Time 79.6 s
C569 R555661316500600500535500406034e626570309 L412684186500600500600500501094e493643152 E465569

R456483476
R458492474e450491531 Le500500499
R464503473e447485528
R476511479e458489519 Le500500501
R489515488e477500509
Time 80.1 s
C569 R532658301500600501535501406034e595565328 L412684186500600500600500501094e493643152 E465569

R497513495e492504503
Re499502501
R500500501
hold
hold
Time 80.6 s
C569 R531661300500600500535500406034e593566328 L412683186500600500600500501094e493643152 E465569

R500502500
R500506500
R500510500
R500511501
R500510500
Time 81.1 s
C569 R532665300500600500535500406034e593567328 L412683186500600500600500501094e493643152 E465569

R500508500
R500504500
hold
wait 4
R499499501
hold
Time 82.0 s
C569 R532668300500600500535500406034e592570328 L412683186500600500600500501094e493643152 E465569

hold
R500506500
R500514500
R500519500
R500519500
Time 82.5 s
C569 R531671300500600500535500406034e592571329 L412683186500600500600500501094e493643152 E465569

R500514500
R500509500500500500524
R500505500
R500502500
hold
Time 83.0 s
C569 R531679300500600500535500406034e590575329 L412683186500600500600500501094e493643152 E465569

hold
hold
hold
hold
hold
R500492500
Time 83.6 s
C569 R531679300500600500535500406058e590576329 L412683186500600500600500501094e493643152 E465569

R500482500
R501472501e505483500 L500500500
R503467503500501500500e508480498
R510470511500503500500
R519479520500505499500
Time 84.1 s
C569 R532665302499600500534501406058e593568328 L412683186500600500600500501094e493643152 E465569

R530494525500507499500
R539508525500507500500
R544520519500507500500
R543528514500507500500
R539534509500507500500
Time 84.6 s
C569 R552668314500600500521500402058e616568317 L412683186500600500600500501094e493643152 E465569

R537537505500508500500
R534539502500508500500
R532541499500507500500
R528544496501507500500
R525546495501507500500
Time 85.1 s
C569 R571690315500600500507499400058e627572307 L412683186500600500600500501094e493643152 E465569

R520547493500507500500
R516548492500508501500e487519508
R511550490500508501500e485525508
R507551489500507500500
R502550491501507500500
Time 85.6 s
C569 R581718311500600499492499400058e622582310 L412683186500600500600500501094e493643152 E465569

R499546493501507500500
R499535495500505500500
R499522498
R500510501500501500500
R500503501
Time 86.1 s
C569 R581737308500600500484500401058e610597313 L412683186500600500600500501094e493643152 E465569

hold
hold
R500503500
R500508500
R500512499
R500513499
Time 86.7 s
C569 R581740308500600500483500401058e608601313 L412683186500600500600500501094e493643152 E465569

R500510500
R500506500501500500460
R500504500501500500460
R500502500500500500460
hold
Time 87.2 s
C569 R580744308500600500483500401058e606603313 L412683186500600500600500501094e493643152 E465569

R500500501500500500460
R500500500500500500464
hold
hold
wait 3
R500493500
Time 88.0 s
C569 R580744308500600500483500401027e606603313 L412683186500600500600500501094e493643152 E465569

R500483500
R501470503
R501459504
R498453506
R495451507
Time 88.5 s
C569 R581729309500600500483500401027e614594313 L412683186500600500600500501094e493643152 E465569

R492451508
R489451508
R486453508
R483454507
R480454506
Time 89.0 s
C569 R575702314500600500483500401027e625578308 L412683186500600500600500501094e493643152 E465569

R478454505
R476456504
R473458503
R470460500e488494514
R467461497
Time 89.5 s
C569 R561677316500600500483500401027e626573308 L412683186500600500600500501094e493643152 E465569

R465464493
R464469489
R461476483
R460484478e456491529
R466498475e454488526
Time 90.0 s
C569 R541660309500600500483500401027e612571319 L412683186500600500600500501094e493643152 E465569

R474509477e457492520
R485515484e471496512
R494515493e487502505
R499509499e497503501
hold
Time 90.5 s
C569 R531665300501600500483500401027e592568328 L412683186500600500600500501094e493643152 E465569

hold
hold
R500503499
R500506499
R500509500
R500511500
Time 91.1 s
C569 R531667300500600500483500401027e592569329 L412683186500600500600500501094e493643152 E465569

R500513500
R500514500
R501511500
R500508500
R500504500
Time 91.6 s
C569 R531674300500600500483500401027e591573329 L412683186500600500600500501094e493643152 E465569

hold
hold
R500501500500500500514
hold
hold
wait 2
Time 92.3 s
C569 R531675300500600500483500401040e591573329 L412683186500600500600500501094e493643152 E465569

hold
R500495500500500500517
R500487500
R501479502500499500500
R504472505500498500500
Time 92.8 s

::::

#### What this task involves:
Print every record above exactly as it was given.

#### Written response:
Time 79.6 s
C569 R555661316500600500535500406034e626570309 L412684186500600500600500501094e493643152 E465569

R456483476
R458492474e450491531 Le500500499
R464503473e447485528
R476511479e458489519 Le500500501
R489515488e477500509
Time 80.1 s
C569 R532658301500600501535501406034e595565328 L412684186500600500600500501094e493643152 E465569

R497513495e492504503
Re499502501
R500500501
hold
hold
Time 80.6 s
C569 R531661300500600500535500406034e593566328 L412683186500600500600500501094e493643152 E465569

R500502500
R500506500
R500510500
R500511501
R500510500
Time 81.1 s
C569 R532665300500600500535500406034e593567328 L412683186500600500600500501094e493643152 E465569

R500508500
R500504500
hold
wait 4
R499499501
hold
Time 82.0 s
C569 R532668300500600500535500406034e592570328 L412683186500600500600500501094e493643152 E465569

hold
R500506500
R500514500
R500519500
R500519500
Time 82.5 s
C569 R531671300500600500535500406034e592571329 L412683186500600500600500501094e493643152 E465569

R500514500
R500509500500500500524
R500505500
R500502500
hold
Time 83.0 s
C569 R531679300500600500535500406034e590575329 L412683186500600500600500501094e493643152 E465569

hold
hold
hold
hold
hold
R500492500
Time 83.6 s
C569 R531679300500600500535500406058e590576329 L412683186500600500600500501094e493643152 E465569

R500482500
R501472501e505483500 L500500500
R503467503500501500500e508480498
R510470511500503500500
R519479520500505499500
Time 84.1 s
C569 R532665302499600500534501406058e593568328 L412683186500600500600500501094e493643152 E465569

R530494525500507499500
R539508525500507500500
R544520519500507500500
R543528514500507500500
R539534509500507500500
Time 84.6 s
C569 R552668314500600500521500402058e616568317 L412683186500600500600500501094e493643152 E465569

R537537505500508500500
R534539502500508500500
R532541499500507500500
R528544496501507500500
R525546495501507500500
Time 85.1 s
C569 R571690315500600500507499400058e627572307 L412683186500600500600500501094e493643152 E465569

R520547493500507500500
R516548492500508501500e487519508
R511550490500508501500e485525508
R507551489500507500500
R502550491501507500500
Time 85.6 s
C569 R581718311500600499492499400058e622582310 L412683186500600500600500501094e493643152 E465569

R499546493501507500500
R499535495500505500500
R499522498
R500510501500501500500
R500503501
Time 86.1 s
C569 R581737308500600500484500401058e610597313 L412683186500600500600500501094e493643152 E465569

hold
hold
R500503500
R500508500
R500512499
R500513499
Time 86.7 s
C569 R581740308500600500483500401058e608601313 L412683186500600500600500501094e493643152 E465569

R500510500
R500506500501500500460
R500504500501500500460
R500502500500500500460
hold
Time 87.2 s
C569 R580744308500600500483500401058e606603313 L412683186500600500600500501094e493643152 E465569

R500500501500500500460
R500500500500500500464
hold
hold
wait 3
R500493500
Time 88.0 s
C569 R580744308500600500483500401027e606603313 L412683186500600500600500501094e493643152 E465569

R500483500
R501470503
R501459504
R498453506
R495451507
Time 88.5 s
C569 R581729309500600500483500401027e614594313 L412683186500600500600500501094e493643152 E465569

R492451508
R489451508
R486453508
R483454507
R480454506
Time 89.0 s
C569 R575702314500600500483500401027e625578308 L412683186500600500600500501094e493643152 E465569

R478454505
R476456504
R473458503
R470460500e488494514
R467461497
Time 89.5 s
C569 R561677316500600500483500401027e626573308 L412683186500600500600500501094e493643152 E465569

R465464493
R464469489
R461476483
R460484478e456491529
R466498475e454488526
Time 90.0 s
C569 R541660309500600500483500401027e612571319 L412683186500600500600500501094e493643152 E465569

R474509477e457492520
R485515484e471496512
R494515493e487502505
R499509499e497503501
hold
Time 90.5 s
C569 R531665300501600500483500401027e592568328 L412683186500600500600500501094e493643152 E465569

hold
hold
R500503499
R500506499
R500509500
R500511500
Time 91.1 s
C569 R531667300500600500483500401027e592569329 L412683186500600500600500501094e493643152 E465569

R500513500
R500514500
R501511500
R500508500
R500504500
Time 91.6 s
C569 R531674300500600500483500401027e591573329 L412683186500600500600500501094e493643152 E465569

hold
hold
R500501500500500500514
hold
hold
wait 2
Time 92.3 s
C569 R531675300500600500483500401040e591573329 L412683186500600500600500501094e493643152 E465569

hold
R500495500500500500517
R500487500
R501479502500499500500
R504472505500498500500
Time 92.8 s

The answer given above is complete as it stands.